Archive for March 2011
TF#I Friday #5 : In which I return to C# for a bit
In my last post I counted some words using F#, which turned out to require a single, simple line of F#. When I’d done the same thing before in C# i had iterated over the words and kept a count as I went, which is a typically imperative approach. So, I wondered if you could apply the functional approach to C# – perhaps using LINQ. Turns out you can.
Firstly, it’s helpful to have some words to count. Here’s a simple approach:
string test = "The cat sat on the mat.";
string[] words = test.Split(' ');
(In F# I populated a list of words directly, so there’s an extra line of C# here – largely because I started with my previous C# code.) Right, now to the counting in one line:
var result = from word in words
let strippedWord = StripPunctuation(word).ToLower()
where strippedWord.Length > 0
group word by strippedWord into grouped
select new { Word = grouped.Key, Count = grouped.Count() };
You may have noticed a call to StripPunctuation – a utility function I had in my previous C# code.

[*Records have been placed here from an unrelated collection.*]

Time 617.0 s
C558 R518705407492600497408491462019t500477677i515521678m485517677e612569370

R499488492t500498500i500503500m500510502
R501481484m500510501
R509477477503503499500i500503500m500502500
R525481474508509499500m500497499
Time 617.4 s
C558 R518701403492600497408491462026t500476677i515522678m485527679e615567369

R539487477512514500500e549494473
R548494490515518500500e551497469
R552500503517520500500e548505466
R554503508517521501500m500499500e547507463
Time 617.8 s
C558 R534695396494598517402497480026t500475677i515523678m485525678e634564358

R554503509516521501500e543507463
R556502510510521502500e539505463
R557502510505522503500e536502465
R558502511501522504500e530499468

Here it is (declared static as I was running it in a console application:
private static string StripPunctuation(string word)
{
string result = word;
if (result.Length > 0)
{
if (char.IsPunctuation(result[0]))
{
result = result.TrimStart(result[0]);
}
if (result.Length > 0)
{
if (char.IsPunctuation(result[result.Length - 1]))
{
result = result.TrimEnd(result[result.Length - 1]);
}
}
}
return result;
}
And now, with a little sprinkling of dynamic capability, outputting the results to the console:
foreach (dynamic entry in result)
{
Console.WriteLine("{0}\t{1}", entry.Word, entry.Count);
}
So it is possible to apply the more functional approach courtesy of LINQ, although there’s still more code than I had in F#. The C# is doing a couple of extra things (it strips out punctuation and is case insensitive) – but the point isn’t really the comparison between the two examples so much as the fact that by grasping some functional concepts can result in a change to your C# – which is a good reason to learn some F#.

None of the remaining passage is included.